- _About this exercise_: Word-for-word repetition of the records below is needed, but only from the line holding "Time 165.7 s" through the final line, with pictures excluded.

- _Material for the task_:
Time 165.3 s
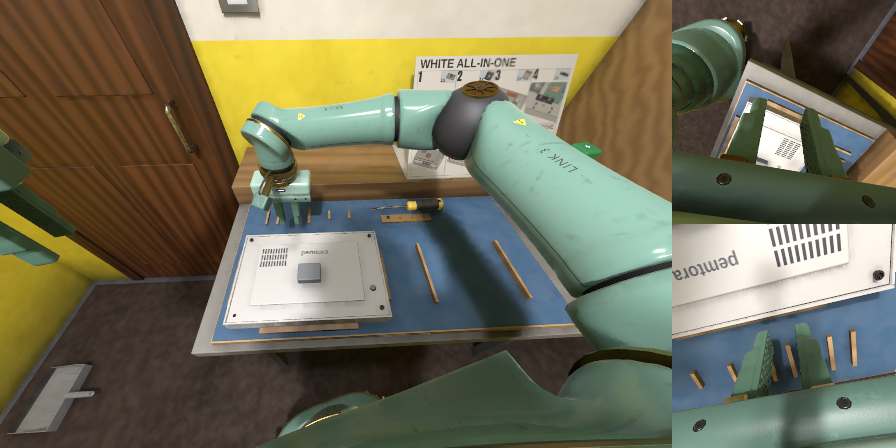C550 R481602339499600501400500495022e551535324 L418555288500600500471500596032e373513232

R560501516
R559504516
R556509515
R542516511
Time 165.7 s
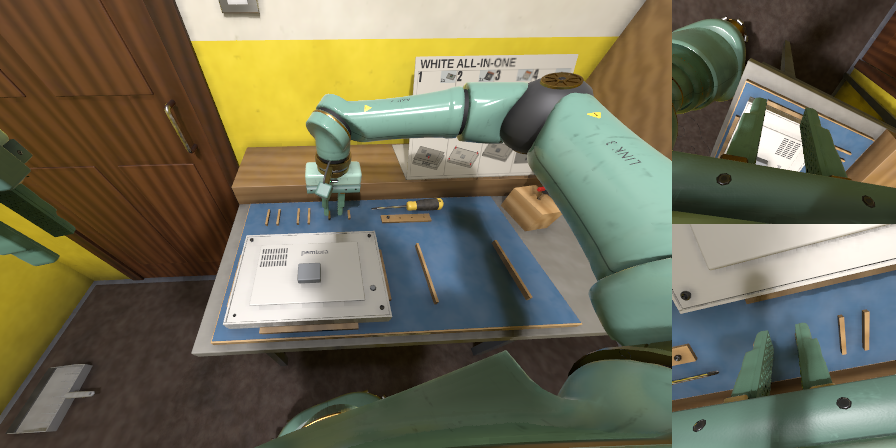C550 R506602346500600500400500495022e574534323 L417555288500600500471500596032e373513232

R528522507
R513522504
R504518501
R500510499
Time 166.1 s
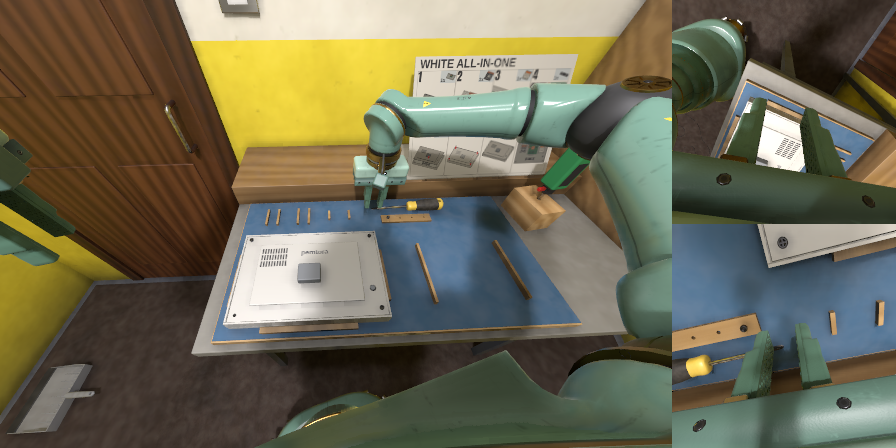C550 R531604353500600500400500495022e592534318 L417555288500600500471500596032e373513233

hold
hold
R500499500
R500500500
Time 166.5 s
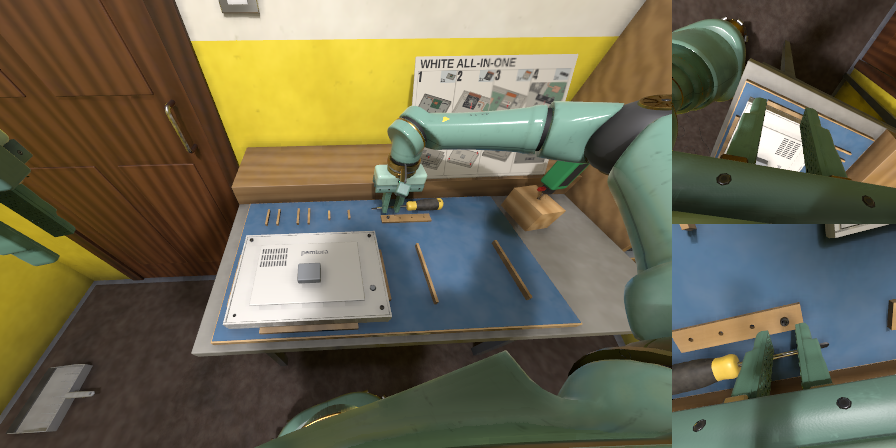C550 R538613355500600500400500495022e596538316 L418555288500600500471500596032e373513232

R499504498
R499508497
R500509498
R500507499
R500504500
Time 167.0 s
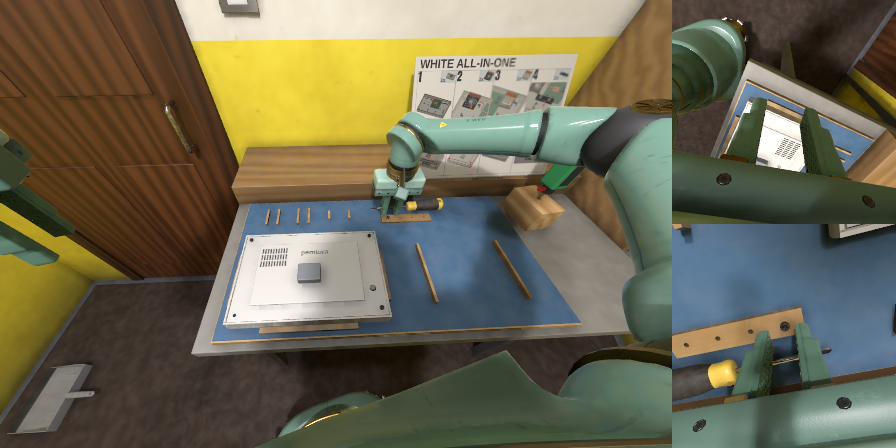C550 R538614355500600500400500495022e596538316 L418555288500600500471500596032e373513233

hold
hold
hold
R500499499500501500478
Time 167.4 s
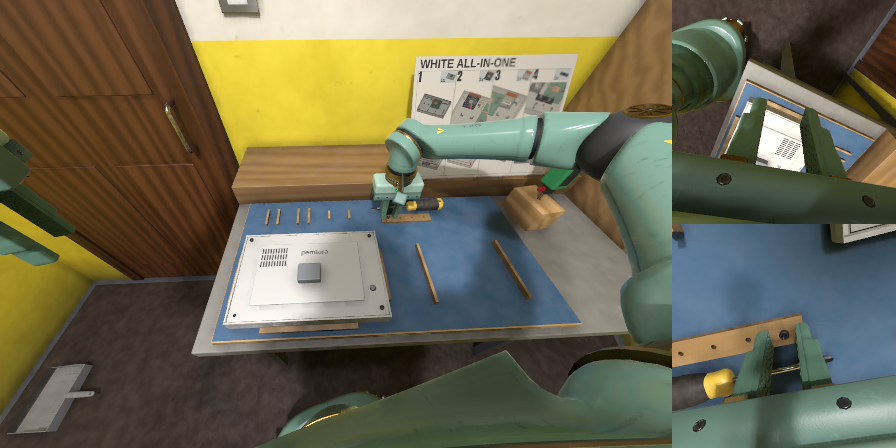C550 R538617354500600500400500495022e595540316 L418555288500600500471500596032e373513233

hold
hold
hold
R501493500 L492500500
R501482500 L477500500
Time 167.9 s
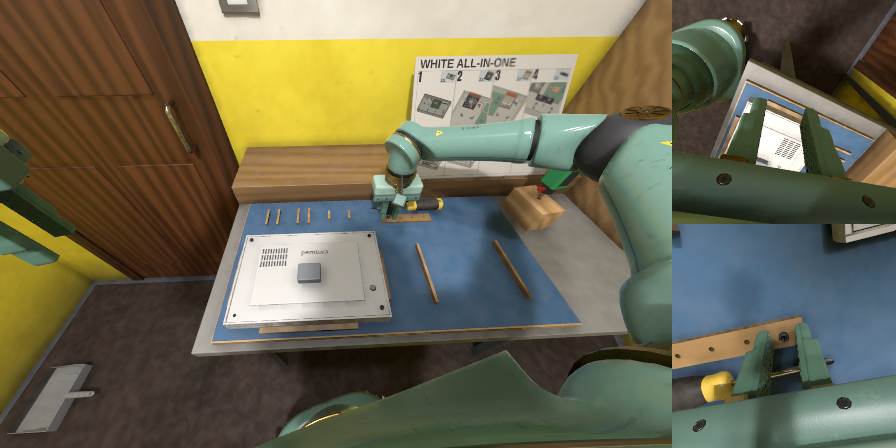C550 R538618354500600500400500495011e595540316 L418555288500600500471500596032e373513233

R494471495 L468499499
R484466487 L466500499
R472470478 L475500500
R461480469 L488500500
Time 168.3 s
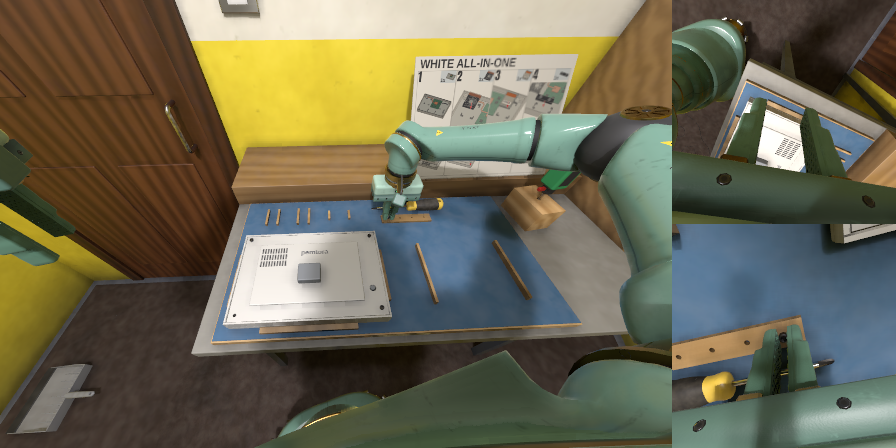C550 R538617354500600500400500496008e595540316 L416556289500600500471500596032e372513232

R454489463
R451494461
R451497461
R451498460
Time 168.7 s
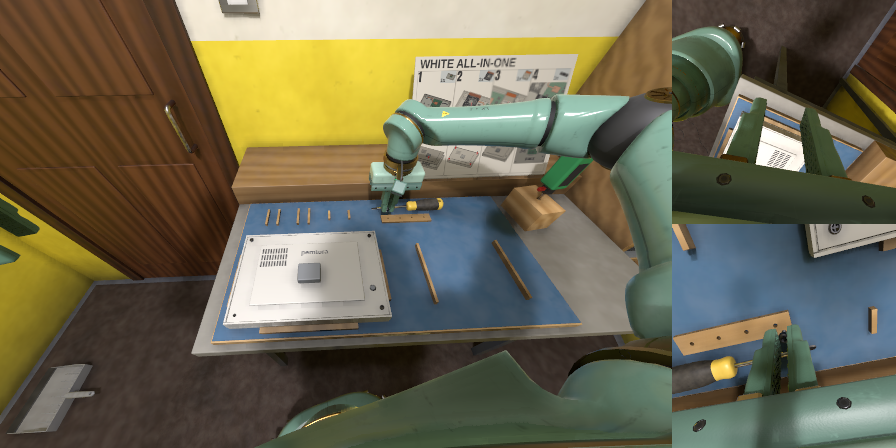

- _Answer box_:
Time 165.7 s
C550 R506602346500600500400500495022e574534323 L417555288500600500471500596032e373513232

R528522507
R513522504
R504518501
R500510499
Time 166.1 s
C550 R531604353500600500400500495022e592534318 L417555288500600500471500596032e373513233

hold
hold
R500499500
R500500500
Time 166.5 s
C550 R538613355500600500400500495022e596538316 L418555288500600500471500596032e373513232

R499504498
R499508497
R500509498
R500507499
R500504500
Time 167.0 s
C550 R538614355500600500400500495022e596538316 L418555288500600500471500596032e373513233

hold
hold
hold
R500499499500501500478
Time 167.4 s
C550 R538617354500600500400500495022e595540316 L418555288500600500471500596032e373513233

hold
hold
hold
R501493500 L492500500
R501482500 L477500500
Time 167.9 s
C550 R538618354500600500400500495011e595540316 L418555288500600500471500596032e373513233

R494471495 L468499499
R484466487 L466500499
R472470478 L475500500
R461480469 L488500500
Time 168.3 s
C550 R538617354500600500400500496008e595540316 L416556289500600500471500596032e372513232

R454489463
R451494461
R451497461
R451498460
Time 168.7 s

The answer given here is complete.